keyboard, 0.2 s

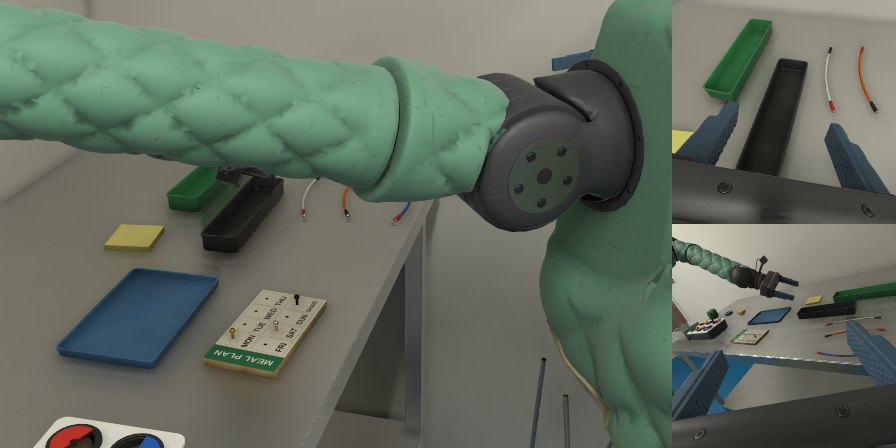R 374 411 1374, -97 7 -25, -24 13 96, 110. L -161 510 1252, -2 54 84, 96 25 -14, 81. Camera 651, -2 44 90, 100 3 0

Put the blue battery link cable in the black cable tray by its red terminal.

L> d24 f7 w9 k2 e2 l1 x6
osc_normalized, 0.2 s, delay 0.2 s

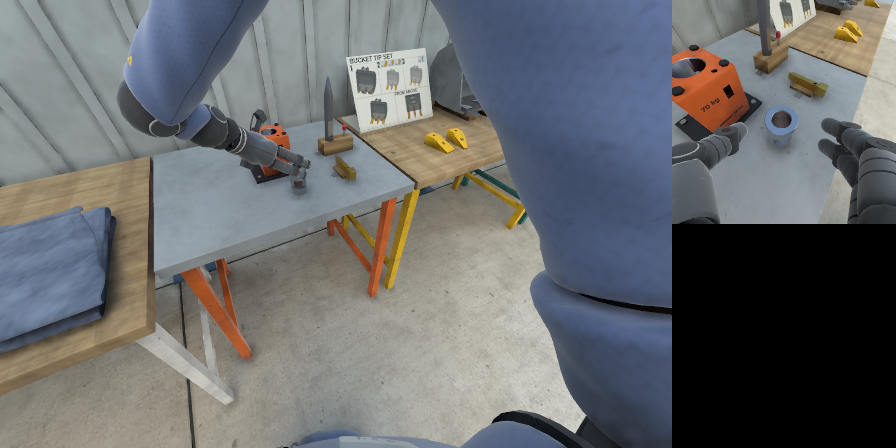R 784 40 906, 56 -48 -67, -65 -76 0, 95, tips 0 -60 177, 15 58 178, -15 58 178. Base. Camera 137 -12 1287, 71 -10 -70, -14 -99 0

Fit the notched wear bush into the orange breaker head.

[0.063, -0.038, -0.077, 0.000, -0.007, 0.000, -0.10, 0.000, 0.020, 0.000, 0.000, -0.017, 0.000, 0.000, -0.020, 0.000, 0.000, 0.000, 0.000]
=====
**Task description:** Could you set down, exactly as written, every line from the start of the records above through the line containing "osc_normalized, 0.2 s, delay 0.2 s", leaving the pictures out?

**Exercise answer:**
keyboard, 0.2 s

R 374 411 1374, -97 7 -25, -24 13 96, 110. L -161 510 1252, -2 54 84, 96 25 -14, 81. Camera 651, -2 44 90, 100 3 0

Put the blue battery link cable in the black cable tray by its red terminal.

L> d24 f7 w9 k2 e2 l1 x6
osc_normalized, 0.2 s, delay 0.2 s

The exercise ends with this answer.